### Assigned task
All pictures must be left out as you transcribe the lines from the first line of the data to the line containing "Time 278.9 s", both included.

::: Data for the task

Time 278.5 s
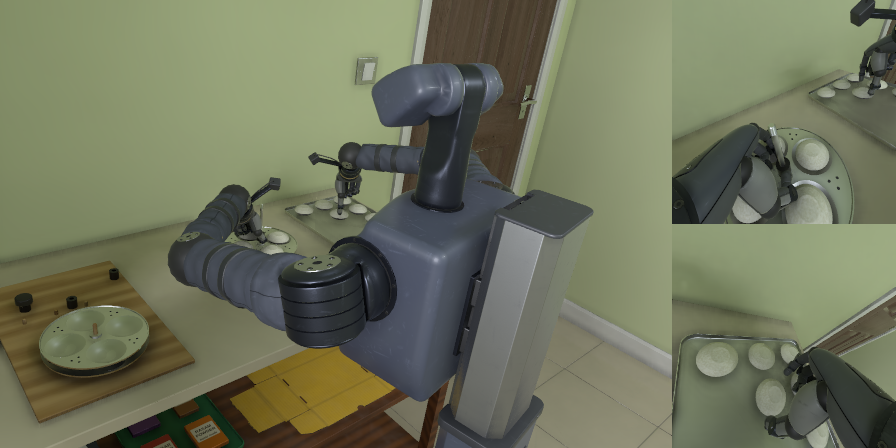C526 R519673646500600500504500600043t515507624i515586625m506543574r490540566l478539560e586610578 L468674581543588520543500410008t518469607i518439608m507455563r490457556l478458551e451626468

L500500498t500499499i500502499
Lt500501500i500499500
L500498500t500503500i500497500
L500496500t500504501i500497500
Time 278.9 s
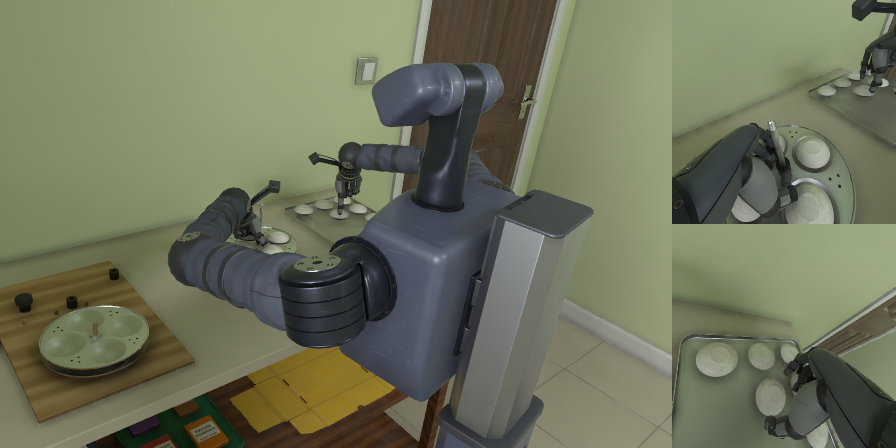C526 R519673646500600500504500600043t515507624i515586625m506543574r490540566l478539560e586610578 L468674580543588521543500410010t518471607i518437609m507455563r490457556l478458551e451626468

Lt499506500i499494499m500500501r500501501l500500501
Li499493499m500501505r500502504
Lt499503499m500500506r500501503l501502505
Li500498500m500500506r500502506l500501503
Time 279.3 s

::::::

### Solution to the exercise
Time 278.5 s
C526 R519673646500600500504500600043t515507624i515586625m506543574r490540566l478539560e586610578 L468674581543588520543500410008t518469607i518439608m507455563r490457556l478458551e451626468

L500500498t500499499i500502499
Lt500501500i500499500
L500498500t500503500i500497500
L500496500t500504501i500497500
Time 278.9 s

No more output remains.